The third area is an area we’ve discussed in depth in a previous video. That area is that the explosion at Unit 3 was a detonation, not a deflagration. It has to do with the speed of the shockwave. The shockwave at Unit 3 traveled faster than the speed of sound, and that’s an important distinction that the Nuclear Regulatory Commission, and the entire nuclear industry is not looking at. A containment can’t withstand a shockwave that travels faster than the speed of sound, yet all containments are designed assuming that doesn’t happen. At Fukushima [Unit] 3, it happened. We need to understand how it happened and mitigate against it in the future on all reactors. Now, I measured that. A scale the size of the building against the speed at which the explosion occurred, and determined that that shockwave traveled at around a thousand miles per hour. The speed of sound is around six hundred feet per second (600 ft/sec) so, if this is what I think it is, it could cause enormous damage to a containment. They are not designed to handle it. Yet, the NRC is not looking at that.

So, we’ve got three key areas where the NRC and the nuclear industry don’t want people to look, and [those are, one]: should this Mark 1 containment even be allowed to operate? Two: are boiling water reactors more prone to a melt-through than a pressurized water reactor? And the third is: can containments withstand a detonation shockwave?

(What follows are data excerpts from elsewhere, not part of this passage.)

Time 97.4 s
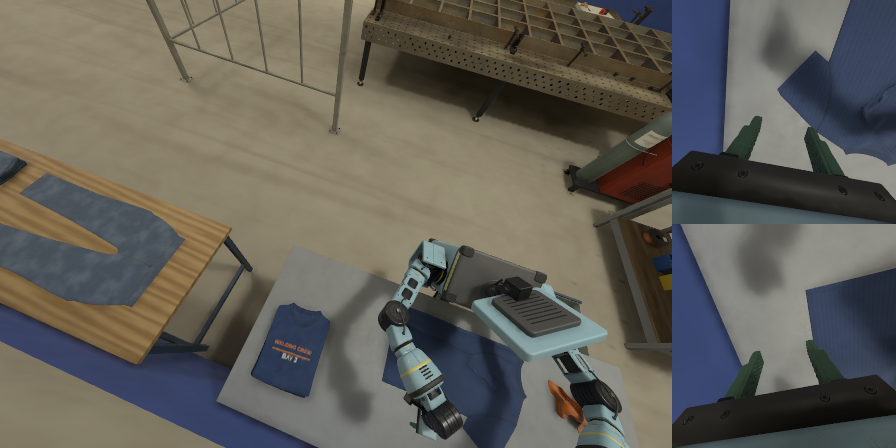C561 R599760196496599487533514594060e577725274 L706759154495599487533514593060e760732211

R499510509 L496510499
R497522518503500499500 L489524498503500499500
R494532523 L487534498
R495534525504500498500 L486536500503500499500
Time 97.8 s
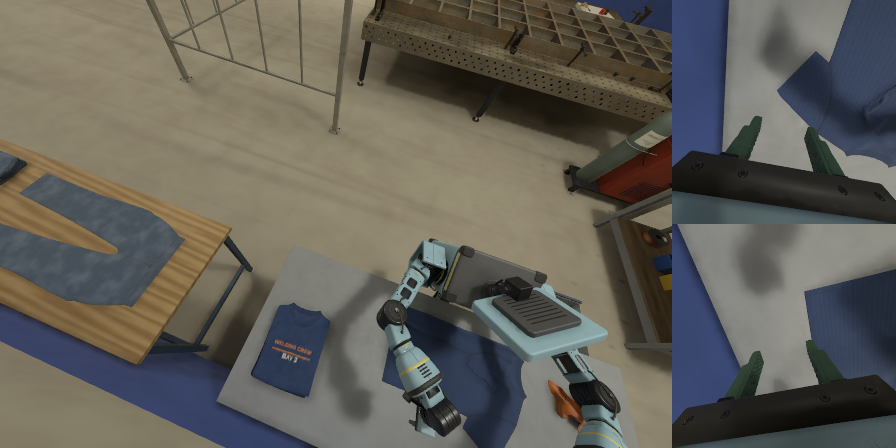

If the nuclear industry wants to implement a safety change, they have to do something called a cost-benefit analysis. What that means is the cost to implement the change has to be exceeded by the benefits to society if the change is made. This brings me to the last point today which is called “SAMA,” S, A, M, A. It stands for Severe Accident Mitigation Analysis. It uses a really fancy computer code that calculates exactly what the costs are to society in the event of a big accident. Those costs are in terms of human life, and they’re in terms of damages to property. The computer code is wrong. It’s been known to have been wrong for a long time, but it continues to be in use. The Nuclear Regulatory Commission puts the lowest possible value on a human life of any of the agencies in Washington. And, the cleanup after an accident is also artificially low. The net effect is that when a cost to make a modification is compared against the benefits to society, this computer code distorts the benefits and lowers them. So, it appears that there’s no need to make the change because the costs are too high and the benefits to you and I, and society, are too low. Fukushima has taught us that that’s just not true. The costs to clean up Fukushima are going to be in the hundreds of billions of dollars U.S. [The costs will be] at least two hundred billion dollars U.S. And yet, this computer code that the Nuclear Regulatory Commission uses never, ever, calculates a high number like that. Unless we adjust the cost/benefit analysis, what will happen is: as the Nuclear Regulatory Commission identifies problems that should be corrected, their own computer code will show that it’s not justified, that the risks to society are really too low, that we don’t need to spend that money. The problem is in the computer code, and until we upwardly adjust the cost of a human life, and the cost of damage to property we won’t be able to come up with an effective way of judging the costs and the benefits of these safety modifications.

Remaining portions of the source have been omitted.